Qualité de la mère pour agir. Il n'est cependant pas totalement incongru de s'interroger sur la qualité de la mère pour agir, sans aucun contrôle, en recherche de paternité au nom de l'enfant. Tant que l'enfant est mineur, c'est en effet elle qui décide de l'opportunité d'une telle action. Des textes internes comme internationaux, il ressort une présomption selon laquelle l'intérêt de l'enfant consiste à ce que sa filiation soit établie conformément à ses origines biologiques. Mais on peut se demander s'il est vraiment toujours de l'intérêt de l'enfant de voir établie sa filiation à l'égard d'un homme qui ne l'a pas désiré et qui ne souhaite pas se comporter avec lui comme un père. Le cas échéant, l'intérêt patrimonial va sans doute dans le sens d'une réponse positive. Toutefois, n'est-il pas gênant de laisser la mère décider seule de l'opportunité de l'action en recherche de paternité, sans que l'enfant n'ait son mot à dire et sans qu'il ne puisse par la suite remettre en cause ce lien de filiation ? Il serait sans doute préférable de soumettre cette question à un contrôle extérieur, d'un juge ou d'un représentant autonome de l'enfant tel un administrateur ad hoc. Ces derniers pourraient, s'ils ont un doute quant à la conformité de l'action à l'intérêt supérieur de l'enfant, laisser l'enfant décider après sa majorité.

Action aux fins de subsides. En attendant que l'enfant devenu majeur décide d'établir ou non sa filiation paternelle, l'action aux fins de subsides de l'article 342 du Code civil (N° Lexbase : L5808IC4) est toujours possible. Elle permet à l'enfant, et donc à sa mère, d'obtenir une pension alimentaire. Elle peut, en outre, être le cadre d'une expertise génétique (10) qui permettra d'établir la preuve de la paternité sans que la filiation ne soit établie. Le risque, en effet, d'attendre pour agir en recherche de paternité réside dans le décès du géniteur qui met fin, en l'état du droit français (11), à la possibilité de procéder à une recherche ADN. Muni des preuves de sa filiation, l'enfant sera libre de décider s'il procède ou non à son établissement judiciaire. Parce que l'enfant, lui est libre de choisir....

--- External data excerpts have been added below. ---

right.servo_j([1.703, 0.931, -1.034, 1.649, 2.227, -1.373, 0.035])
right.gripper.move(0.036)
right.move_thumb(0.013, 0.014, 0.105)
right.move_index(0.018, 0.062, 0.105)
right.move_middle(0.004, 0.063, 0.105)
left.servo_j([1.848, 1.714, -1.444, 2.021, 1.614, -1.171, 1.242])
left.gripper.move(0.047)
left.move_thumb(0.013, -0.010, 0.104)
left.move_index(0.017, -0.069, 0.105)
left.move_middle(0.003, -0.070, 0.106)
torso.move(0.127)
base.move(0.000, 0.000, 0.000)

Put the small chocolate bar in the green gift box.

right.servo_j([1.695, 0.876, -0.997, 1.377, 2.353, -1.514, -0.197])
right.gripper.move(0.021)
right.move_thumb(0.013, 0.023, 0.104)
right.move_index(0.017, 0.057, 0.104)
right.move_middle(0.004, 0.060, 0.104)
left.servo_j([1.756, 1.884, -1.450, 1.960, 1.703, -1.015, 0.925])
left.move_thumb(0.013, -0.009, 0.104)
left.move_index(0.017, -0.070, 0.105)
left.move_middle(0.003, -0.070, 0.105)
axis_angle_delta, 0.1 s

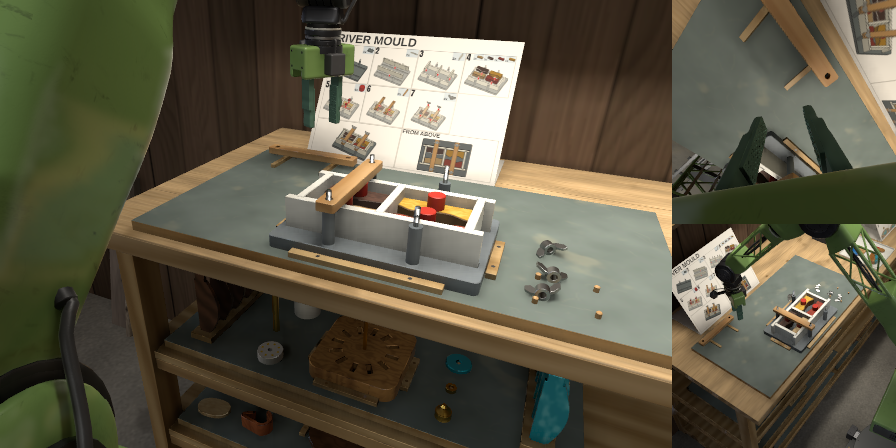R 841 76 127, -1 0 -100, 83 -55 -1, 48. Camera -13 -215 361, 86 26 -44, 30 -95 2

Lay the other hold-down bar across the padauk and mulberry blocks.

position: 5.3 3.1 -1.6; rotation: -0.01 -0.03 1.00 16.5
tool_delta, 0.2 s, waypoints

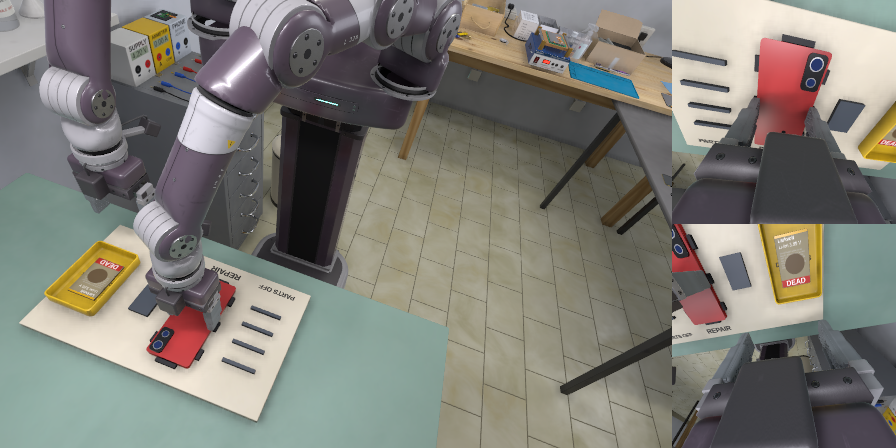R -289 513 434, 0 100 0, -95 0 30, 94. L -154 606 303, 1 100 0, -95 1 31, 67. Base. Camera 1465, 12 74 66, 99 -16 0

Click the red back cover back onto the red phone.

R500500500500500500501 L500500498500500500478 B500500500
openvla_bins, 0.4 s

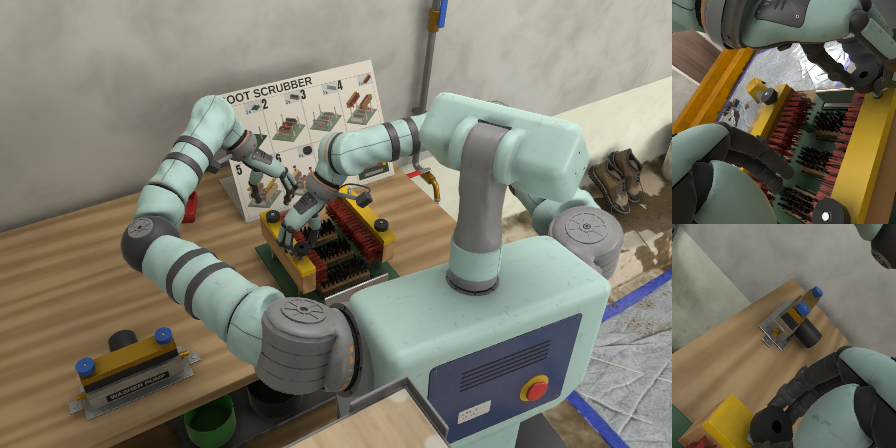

(1) http://www.lefigaro.fr/actualite-france/2013/01/28/01016-20130128ARTFIG00717-paternite-imposee.php
(2) Nos obs., La ratification de l'ordonnance du 4 juillet 2005 : la réforme de la réforme, Lexbase Hebdo n° 334 du 22 janvier 2009 ([LXB=N3634BI]).
(3) H. de Richemont, rapp. n° 145, 2007-2008, fait au nom de la commission des lois déposé le 19 décembre 2007 p. 32.
(4) Nos obs., art. préc..
(5) En ce sens, F. Dreiffus-Netter, L'accouchement sous X et le droit de connaître ses origines, in Droit de l'enfant et de la famille, Hommage à Marie-Josèphe Gebler, Presses universitaires de Nancy, 1998, qui considère qu'"il est difficile de prétendre que l'homme et la femme, du point de vue physiologique, sont dans une égalité de situation qui justifierait l'égalité de traitement".
(6) CEDH, 10 janvier 2008, Req. 35991/04 (N° Lexbase : A2492D3P), Lamy Droit civil, février 2008, p. 43.
(7) CEDH, 24 novembre 2005, Req. 74826/01, en anglais ; F.Sudre (dir.), Les grands arrêts de la Cour européenne des droits de l'Homme, PUF, 2011, 6ème éd. p. 564.
(8) C. civ., art. 317 (N° Lexbase : L3822IRY).
(9) Le Figaro, 28 janvier 2013, art. préc..
(10) Cass. civ. 1, 14 juin 2005, n° 03-12.641, FS-P+B (N° Lexbase : A7993DIU), Defrénois, 2205, 1848, obs. J. Massip ; Dr. fam., 2005, n° 182, note P. Murat ; Cass. civ. 1, 6 décembre 2005, n° 03-15.588, FS-P+B (N° Lexbase : A9112DL3), D., 2006, IR 14. ; Cass. civ. 1, 9 février 2011, n° 09-72.009, F-D (N° Lexbase : A7293GWZ).